Тишина. Будто туча грозовая поднялась над Грановитой. Коротка и насмешлива речь Лизуты, первого болярина владычного, но сказал он то, что горше всех бед тревожило сердца верхних людей новгородских. Казалось, вот-вот разразится буря. Много горьких слов будет сказано, много обид выплеснется. Ни мира, ни дружбы не знать после. В этот миг владыка, казалось безучастно слушавший речи бояр, вдруг приподнялся. Черные попы подхватили его под плечики. Подняв костыль, владыка троекратно стукнул им о пол.

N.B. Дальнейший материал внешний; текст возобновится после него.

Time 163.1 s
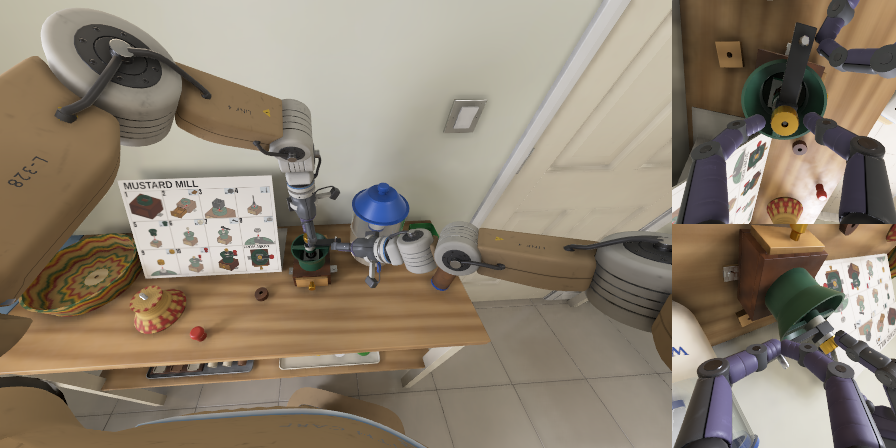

— Довольно, мужи новугородстии, бесов тешить! — громко и отчетливо прозвучал в тишине палаты его тонкий и высокий голос.
— Твое слово и твоя воля, владыка, — воспользовавшись тем, что владыка повременил, прежде чем продолжать свою речь, начал было Лизута, но тут в палате появился взволнованный, запыхавшийся служка. Он, не задерживаясь, пробрался к Лизуте и что-то шепнул. Боярин изменился в лице.
— Не опознался ли ты, отроче? — спросил.
— Истинно, болярин. Еле забежал вперед, чтобы поведать.
Лизута отстранил служку. Волнуясь и глотая слова, он произнес:
— Мужи новгородские, князь Александр Ярославич жалует на совет.
Глава 15
Княжее слово
Склонив голову под низким косяком двери, в палату вошел Александр. На мгновение он задержался у входа, потом решительно шагнул вперед, приблизился к архиепископу и преклонил колено.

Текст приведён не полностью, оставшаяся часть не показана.